Molti degli attori coinvolti – ad network, centri media, pubblicitari, fornitori di contenuti ed editori online, sono alla ricerca di nuovi sistemi per raggiungere i propri target senza invaderne la privacy ma il problema è che dal punto di vista tecnico le cose sono tutt’altro che semplici: tutti i principali servizi per la pubblicità online attualmente si basano sul tracciamento delle preferenze e dei movimenti degli utenti. Questo perché la pubblicità mirata garantisce un ritorno migliore agli inserzionisti, riducendo la quantità delle inserzioni pubblicitarie a vantaggio della pertinenza dei messaggi, quindi a favore anche della qualità. L’obiettivo è perciò quello giusto: più la pubblicità è pertinente più cresce la soddisfazione di chi investe in campagne online e, parallelamente, diminuisce il senso di fastidio per gli utenti (forse), non più raggiunti da messaggi inopportuni e disallineati.

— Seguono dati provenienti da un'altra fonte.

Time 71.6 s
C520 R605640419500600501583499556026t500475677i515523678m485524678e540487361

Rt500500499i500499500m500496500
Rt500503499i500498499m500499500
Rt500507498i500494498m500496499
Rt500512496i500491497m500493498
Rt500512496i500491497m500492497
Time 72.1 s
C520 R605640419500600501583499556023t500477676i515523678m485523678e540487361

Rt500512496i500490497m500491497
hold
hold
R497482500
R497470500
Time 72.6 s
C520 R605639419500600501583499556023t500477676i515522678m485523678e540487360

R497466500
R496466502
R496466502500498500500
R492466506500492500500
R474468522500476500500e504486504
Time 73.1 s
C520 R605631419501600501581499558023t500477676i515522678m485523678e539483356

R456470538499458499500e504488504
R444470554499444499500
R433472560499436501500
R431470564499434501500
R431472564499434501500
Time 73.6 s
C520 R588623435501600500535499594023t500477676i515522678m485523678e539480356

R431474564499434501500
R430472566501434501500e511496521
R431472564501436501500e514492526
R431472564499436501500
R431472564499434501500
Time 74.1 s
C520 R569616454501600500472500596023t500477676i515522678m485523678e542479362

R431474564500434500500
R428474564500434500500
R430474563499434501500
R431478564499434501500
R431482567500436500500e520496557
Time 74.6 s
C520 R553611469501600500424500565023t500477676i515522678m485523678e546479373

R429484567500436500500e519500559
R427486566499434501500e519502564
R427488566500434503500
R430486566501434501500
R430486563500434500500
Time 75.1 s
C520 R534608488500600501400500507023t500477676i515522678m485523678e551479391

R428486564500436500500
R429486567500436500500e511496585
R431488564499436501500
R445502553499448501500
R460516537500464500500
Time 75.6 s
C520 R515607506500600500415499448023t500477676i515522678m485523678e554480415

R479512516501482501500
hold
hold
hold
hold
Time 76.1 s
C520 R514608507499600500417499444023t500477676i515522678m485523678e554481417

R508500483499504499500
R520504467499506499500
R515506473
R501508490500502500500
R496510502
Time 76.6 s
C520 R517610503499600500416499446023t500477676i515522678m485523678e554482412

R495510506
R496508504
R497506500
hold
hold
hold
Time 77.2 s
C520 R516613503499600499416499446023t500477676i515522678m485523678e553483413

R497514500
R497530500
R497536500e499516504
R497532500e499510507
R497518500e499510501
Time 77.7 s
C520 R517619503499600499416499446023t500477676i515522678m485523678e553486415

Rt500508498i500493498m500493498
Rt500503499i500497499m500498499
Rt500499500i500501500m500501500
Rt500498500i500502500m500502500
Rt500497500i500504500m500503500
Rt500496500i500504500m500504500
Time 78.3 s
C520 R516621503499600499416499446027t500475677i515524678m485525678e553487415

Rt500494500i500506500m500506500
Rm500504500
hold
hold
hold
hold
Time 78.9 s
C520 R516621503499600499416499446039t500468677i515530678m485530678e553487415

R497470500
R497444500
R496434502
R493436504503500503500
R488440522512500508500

Come però spesso accade, a far la differenza è la strada che si imbocca per raggiungere l’obiettivo prefissato. La scorciatoia del tracciamento ha i giorni contati e lasciano molto a desiderare le prime reazioni dei grandi fornitori di servizi pubblicitari (come Google, appunto. Ma anche per Yahoo! le cose non sono molto differenti). Lo dimostra l’aumento di cause di varia natura, in qualche modo legate allo sfruttamento non autorizzato di dati personali presenti online; lo dimostra l’attenzione crescente dei media e una maggior consapevolezza degli utenti. E lo dimostra il fatto che laddove non arriva il buon senso delle grandi aziende… intervengono le autorità. E meno male: non si capisce perché per chi ha una vita digitale le cose dovrebbero funzionare diversamente dalla vita reale.